Apache Phoenix
![]() | |
Developer(s) | Apache Software Foundation |
---|---|
Initial release | 22 May 2014[1] |
Stable release | |
Repository | GitHub Repository |
Written in | Java, SQL |
Operating system | Cross-platform |
Type | SQL query engine, Database middleware |
License | Apache License 2.0 |
Website | phoenix |
Apache Phoenix is an open source, massively parallel, SQL query engine that enables OLTP and operational analytics for Apache Hadoop using Apache HBase as its backing store.[3] Phoenix provides a JDBC driver that hides the intricacies of the NoSQL store enabling users to create, delete, and alter SQL tables, views, indexes, and sequences; insert and delete rows singly and in bulk; and query data through SQL.[4] Phoenix compiles queries and other statements into native HBase scans, and orchestrates the running of those scans to produce regular JDBC result sets.[5]
Overview
[edit]Apache Phoenix enables SQL-based access to HBase data, compiling SQL queries into native HBase API calls rather than using MapReduce.[6] This approach enables low-latency queries on HBase data. Key features include:
- Standard SQL support: Supports a subset of ANSI SQL-92 with extensions[7]
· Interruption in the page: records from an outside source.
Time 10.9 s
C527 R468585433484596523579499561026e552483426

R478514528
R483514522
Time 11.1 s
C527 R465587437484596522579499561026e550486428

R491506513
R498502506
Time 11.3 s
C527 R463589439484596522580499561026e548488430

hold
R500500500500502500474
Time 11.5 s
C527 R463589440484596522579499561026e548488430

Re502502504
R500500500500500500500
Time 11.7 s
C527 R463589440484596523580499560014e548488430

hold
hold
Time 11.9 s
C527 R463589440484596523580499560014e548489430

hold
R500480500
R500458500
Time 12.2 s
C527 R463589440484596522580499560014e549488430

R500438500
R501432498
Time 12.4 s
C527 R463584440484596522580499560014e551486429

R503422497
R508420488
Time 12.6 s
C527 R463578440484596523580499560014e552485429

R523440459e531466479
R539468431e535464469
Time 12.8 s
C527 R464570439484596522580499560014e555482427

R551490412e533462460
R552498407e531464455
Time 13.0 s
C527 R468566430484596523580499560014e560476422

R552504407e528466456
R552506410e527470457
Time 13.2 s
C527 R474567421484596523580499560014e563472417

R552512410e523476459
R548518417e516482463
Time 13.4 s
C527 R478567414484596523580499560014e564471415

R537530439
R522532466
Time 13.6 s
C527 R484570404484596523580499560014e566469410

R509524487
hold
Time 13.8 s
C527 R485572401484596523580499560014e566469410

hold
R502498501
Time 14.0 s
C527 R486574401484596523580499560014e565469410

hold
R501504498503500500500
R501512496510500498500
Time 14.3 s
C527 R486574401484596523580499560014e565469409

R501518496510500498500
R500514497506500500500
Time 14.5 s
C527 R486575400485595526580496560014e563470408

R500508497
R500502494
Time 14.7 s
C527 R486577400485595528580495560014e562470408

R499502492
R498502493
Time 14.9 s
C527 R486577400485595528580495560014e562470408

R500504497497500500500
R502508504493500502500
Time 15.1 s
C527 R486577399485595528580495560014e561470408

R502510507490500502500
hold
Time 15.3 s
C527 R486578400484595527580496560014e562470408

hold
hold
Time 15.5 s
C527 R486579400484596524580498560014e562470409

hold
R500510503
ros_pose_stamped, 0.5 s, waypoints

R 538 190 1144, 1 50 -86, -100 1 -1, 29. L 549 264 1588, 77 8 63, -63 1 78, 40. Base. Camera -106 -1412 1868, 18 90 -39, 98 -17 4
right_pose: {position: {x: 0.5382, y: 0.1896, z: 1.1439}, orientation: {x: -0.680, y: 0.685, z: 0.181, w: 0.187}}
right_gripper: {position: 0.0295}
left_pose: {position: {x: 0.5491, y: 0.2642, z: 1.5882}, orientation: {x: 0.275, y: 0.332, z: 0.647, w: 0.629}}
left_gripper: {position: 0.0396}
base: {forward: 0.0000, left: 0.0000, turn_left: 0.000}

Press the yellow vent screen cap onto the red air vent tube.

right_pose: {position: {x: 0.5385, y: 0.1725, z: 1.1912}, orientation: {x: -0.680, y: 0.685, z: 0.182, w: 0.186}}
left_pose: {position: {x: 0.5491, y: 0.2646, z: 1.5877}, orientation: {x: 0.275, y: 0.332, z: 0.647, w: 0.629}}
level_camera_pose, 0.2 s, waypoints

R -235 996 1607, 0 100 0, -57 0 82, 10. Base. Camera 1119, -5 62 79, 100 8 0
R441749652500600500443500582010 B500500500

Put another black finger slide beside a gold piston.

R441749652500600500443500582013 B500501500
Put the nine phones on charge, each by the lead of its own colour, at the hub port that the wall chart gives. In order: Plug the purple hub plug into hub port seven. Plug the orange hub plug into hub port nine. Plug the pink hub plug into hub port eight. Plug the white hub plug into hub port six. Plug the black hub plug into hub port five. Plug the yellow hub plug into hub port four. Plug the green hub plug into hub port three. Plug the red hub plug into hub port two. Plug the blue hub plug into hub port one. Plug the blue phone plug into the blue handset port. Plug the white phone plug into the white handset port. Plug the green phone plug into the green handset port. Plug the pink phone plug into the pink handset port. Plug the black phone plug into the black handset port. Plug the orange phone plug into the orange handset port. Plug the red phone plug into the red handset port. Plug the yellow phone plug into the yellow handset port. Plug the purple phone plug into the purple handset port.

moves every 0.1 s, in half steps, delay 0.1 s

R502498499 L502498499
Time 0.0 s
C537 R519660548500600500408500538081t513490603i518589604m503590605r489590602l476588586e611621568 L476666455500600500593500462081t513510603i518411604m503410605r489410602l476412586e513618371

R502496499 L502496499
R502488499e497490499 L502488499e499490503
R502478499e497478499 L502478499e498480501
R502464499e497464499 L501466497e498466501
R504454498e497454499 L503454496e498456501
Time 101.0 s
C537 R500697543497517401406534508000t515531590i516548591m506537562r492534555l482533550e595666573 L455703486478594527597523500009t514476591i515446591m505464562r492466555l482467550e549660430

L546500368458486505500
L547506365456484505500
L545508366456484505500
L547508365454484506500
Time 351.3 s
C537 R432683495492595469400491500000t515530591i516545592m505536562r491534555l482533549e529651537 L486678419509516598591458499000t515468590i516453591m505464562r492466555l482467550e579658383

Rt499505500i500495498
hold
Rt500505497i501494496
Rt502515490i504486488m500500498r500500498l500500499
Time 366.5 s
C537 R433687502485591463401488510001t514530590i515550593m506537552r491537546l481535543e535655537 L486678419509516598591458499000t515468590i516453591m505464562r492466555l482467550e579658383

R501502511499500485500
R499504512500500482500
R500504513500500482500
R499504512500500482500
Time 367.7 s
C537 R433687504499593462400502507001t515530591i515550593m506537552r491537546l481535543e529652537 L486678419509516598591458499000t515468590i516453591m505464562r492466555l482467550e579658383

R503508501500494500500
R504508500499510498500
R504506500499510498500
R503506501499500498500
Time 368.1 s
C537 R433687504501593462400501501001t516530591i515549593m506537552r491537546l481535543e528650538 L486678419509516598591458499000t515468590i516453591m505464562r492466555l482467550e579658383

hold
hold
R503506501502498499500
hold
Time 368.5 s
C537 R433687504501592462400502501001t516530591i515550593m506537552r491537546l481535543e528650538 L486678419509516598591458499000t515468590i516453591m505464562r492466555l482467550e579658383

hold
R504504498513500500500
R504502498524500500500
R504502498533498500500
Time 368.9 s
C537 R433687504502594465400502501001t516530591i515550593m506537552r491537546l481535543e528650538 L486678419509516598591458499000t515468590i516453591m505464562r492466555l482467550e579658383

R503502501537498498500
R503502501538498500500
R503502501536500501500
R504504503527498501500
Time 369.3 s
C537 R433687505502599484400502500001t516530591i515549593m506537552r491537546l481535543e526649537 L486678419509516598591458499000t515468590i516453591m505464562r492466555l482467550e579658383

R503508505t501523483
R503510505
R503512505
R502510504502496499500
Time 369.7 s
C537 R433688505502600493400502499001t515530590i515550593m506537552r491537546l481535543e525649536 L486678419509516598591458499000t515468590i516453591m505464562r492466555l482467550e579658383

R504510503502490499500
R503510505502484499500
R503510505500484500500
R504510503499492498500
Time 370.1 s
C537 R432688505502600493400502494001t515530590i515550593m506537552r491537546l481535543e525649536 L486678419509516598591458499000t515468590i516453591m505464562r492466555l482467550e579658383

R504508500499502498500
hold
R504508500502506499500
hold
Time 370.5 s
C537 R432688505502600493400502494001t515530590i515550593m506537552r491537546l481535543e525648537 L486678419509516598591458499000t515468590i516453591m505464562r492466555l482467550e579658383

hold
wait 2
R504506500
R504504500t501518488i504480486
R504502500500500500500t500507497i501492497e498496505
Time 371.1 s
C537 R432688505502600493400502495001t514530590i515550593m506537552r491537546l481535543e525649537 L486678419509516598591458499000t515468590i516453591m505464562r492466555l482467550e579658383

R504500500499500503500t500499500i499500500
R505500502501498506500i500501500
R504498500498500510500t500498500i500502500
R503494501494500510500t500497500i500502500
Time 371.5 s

- JDBC connectivity: Full JDBC driver for integration with existing tools[8]
- Schema management: DDL support for creating tables, views, and indexes[9]
- Query optimization: Cost-based optimizer with statistics collection[10]
- Secondary indexes: Global and local secondary indexes for improved query performance[11]
- Transactions: ACID transaction support through integration with Apache Tephra or Apache Omid[12]
Architecture
[edit]Phoenix acts as a SQL skin over HBase, implementing a SQL query engine on top of HBase's native APIs.[13] The architecture consists of:
- Query parser: Parses SQL queries into an abstract syntax tree[14]
- Query optimizer: Optimizes queries using table statistics and cost-based optimization[15]
- Query plan executor: Executes the optimized plan using HBase scans and filters[16]
- Metadata management: Stores table metadata in HBase system tables[17]
History
[edit]Phoenix began as an internal project by Salesforce in 2012, created by James Taylor and his team to provide SQL access to HBase for Salesforce's internal use cases.[18] It was open-sourced on GitHub on 29 January 2013.[19]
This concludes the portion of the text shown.